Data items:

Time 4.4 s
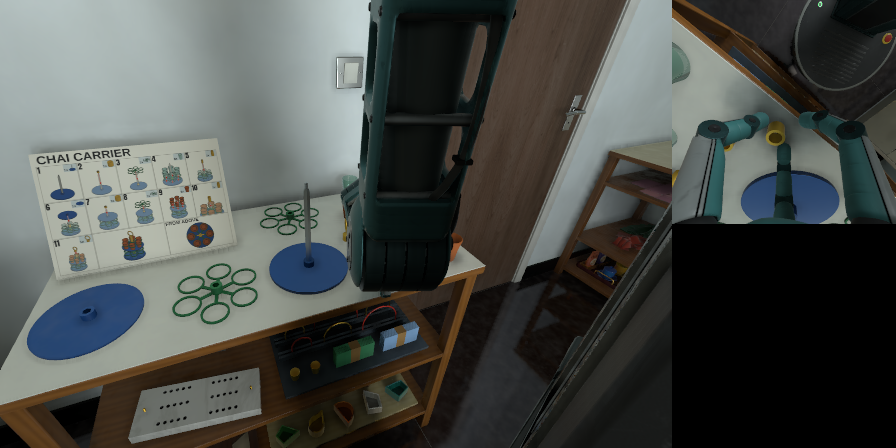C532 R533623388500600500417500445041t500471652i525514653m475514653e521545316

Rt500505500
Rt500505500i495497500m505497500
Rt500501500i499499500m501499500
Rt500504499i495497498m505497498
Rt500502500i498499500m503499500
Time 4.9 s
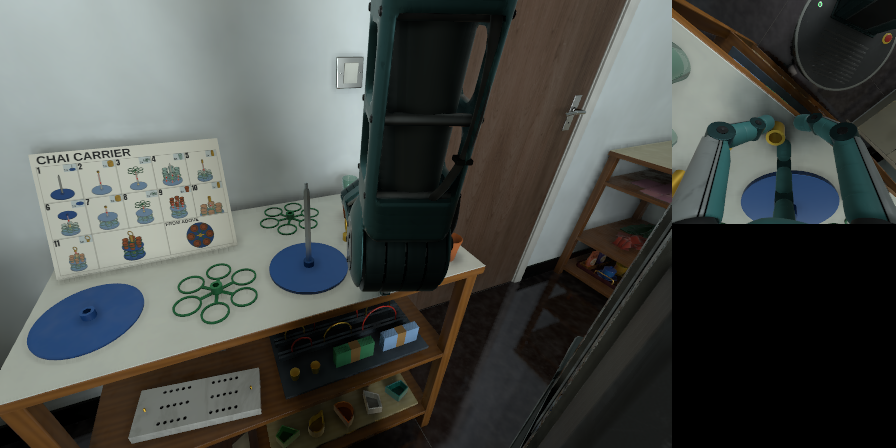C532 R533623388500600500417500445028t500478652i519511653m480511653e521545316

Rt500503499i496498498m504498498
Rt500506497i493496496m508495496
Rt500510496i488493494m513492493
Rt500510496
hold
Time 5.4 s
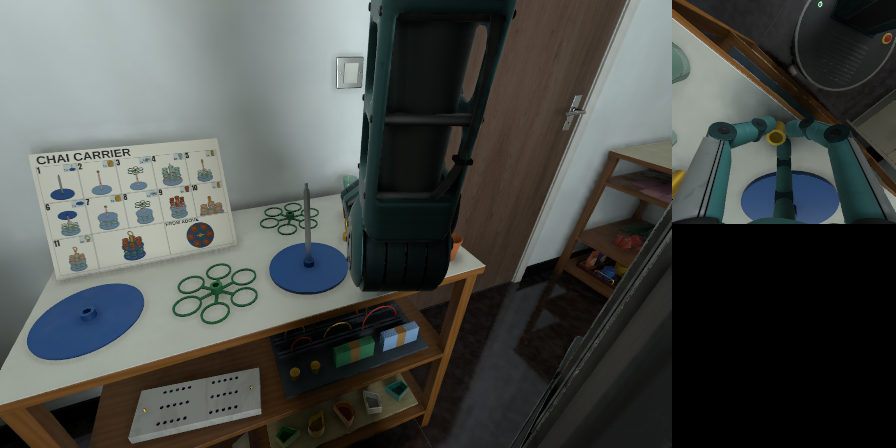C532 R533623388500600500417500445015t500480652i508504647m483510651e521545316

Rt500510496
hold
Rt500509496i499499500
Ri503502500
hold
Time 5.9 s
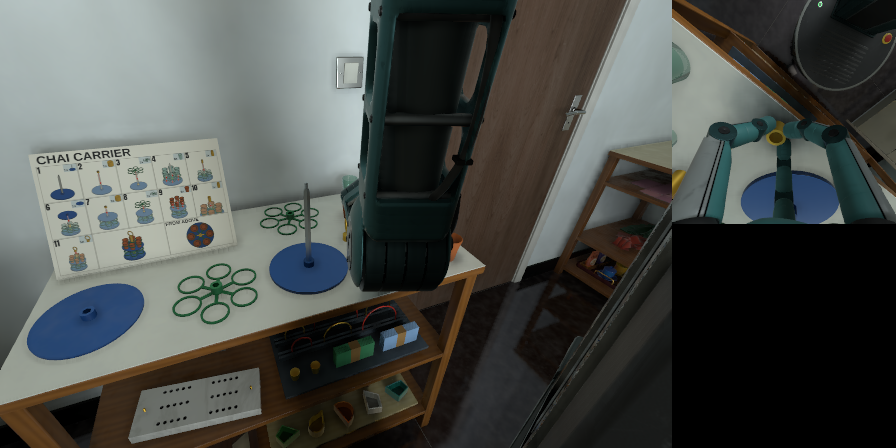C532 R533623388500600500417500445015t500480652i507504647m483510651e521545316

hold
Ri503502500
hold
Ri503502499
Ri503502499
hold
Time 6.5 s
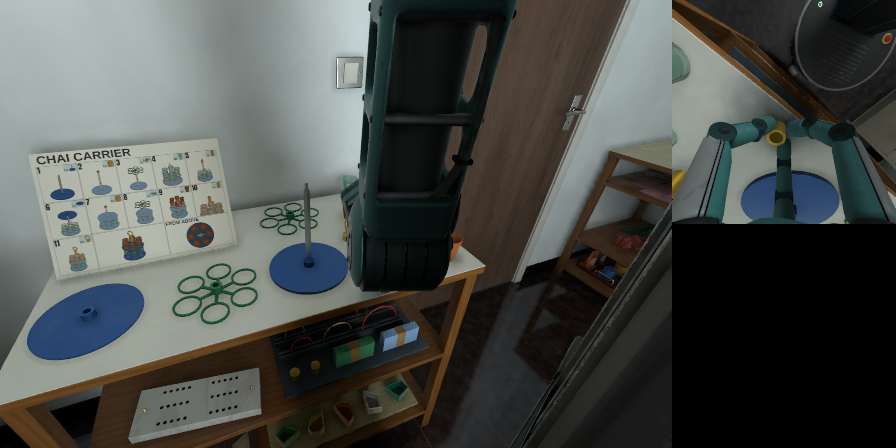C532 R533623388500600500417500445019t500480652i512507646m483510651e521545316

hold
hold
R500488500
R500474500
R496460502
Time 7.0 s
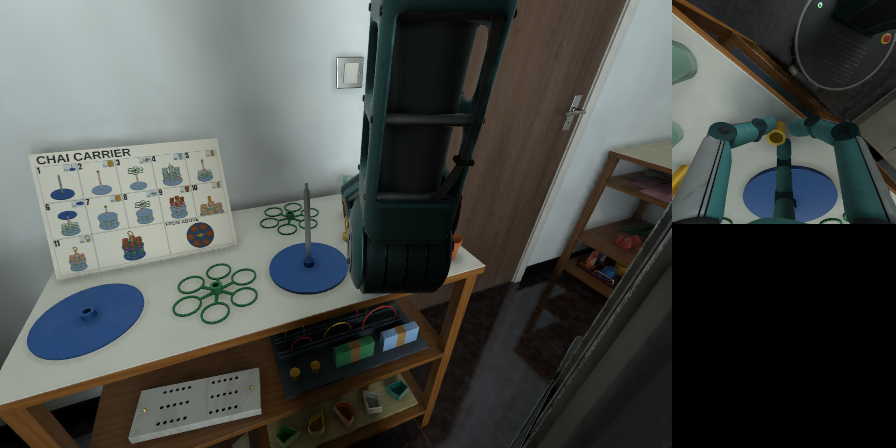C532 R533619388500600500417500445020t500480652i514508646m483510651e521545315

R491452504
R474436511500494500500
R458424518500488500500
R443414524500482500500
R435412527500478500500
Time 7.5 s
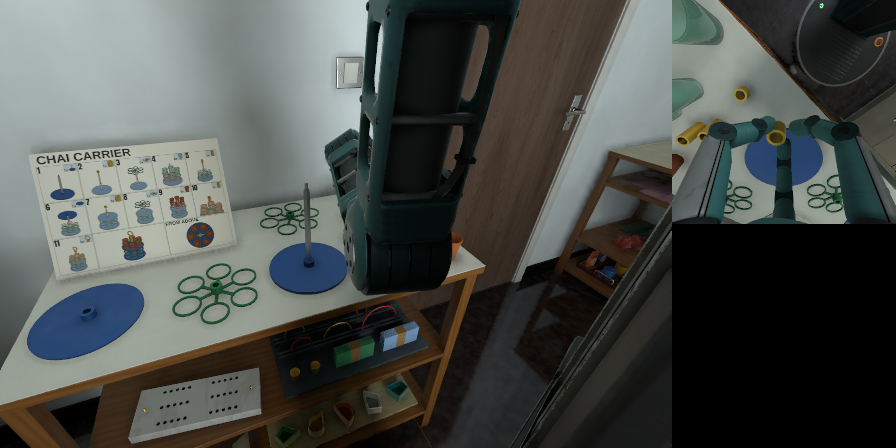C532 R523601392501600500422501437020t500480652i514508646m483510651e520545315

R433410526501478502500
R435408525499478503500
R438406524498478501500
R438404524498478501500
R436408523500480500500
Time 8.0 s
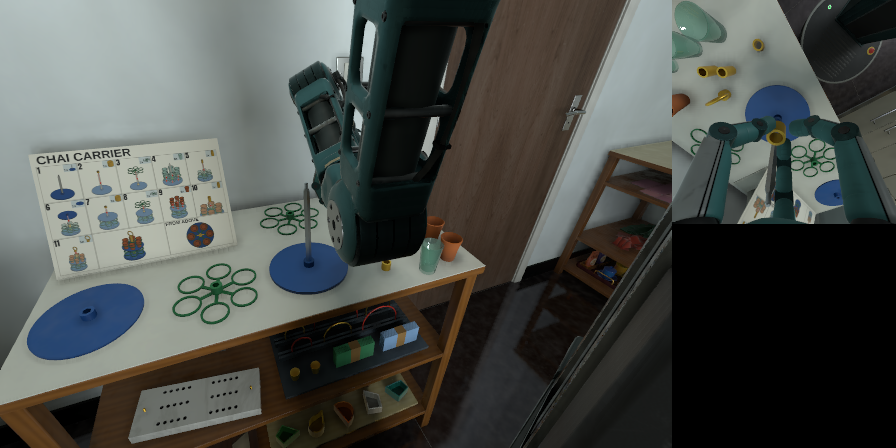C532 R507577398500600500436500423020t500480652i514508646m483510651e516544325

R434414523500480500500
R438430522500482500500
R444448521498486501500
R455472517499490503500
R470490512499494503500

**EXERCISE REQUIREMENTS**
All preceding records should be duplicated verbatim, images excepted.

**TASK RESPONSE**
Time 4.4 s
C532 R533623388500600500417500445041t500471652i525514653m475514653e521545316

Rt500505500
Rt500505500i495497500m505497500
Rt500501500i499499500m501499500
Rt500504499i495497498m505497498
Rt500502500i498499500m503499500
Time 4.9 s
C532 R533623388500600500417500445028t500478652i519511653m480511653e521545316

Rt500503499i496498498m504498498
Rt500506497i493496496m508495496
Rt500510496i488493494m513492493
Rt500510496
hold
Time 5.4 s
C532 R533623388500600500417500445015t500480652i508504647m483510651e521545316

Rt500510496
hold
Rt500509496i499499500
Ri503502500
hold
Time 5.9 s
C532 R533623388500600500417500445015t500480652i507504647m483510651e521545316

hold
Ri503502500
hold
Ri503502499
Ri503502499
hold
Time 6.5 s
C532 R533623388500600500417500445019t500480652i512507646m483510651e521545316

hold
hold
R500488500
R500474500
R496460502
Time 7.0 s
C532 R533619388500600500417500445020t500480652i514508646m483510651e521545315

R491452504
R474436511500494500500
R458424518500488500500
R443414524500482500500
R435412527500478500500
Time 7.5 s
C532 R523601392501600500422501437020t500480652i514508646m483510651e520545315

R433410526501478502500
R435408525499478503500
R438406524498478501500
R438404524498478501500
R436408523500480500500
Time 8.0 s
C532 R507577398500600500436500423020t500480652i514508646m483510651e516544325

R434414523500480500500
R438430522500482500500
R444448521498486501500
R455472517499490503500
R470490512499494503500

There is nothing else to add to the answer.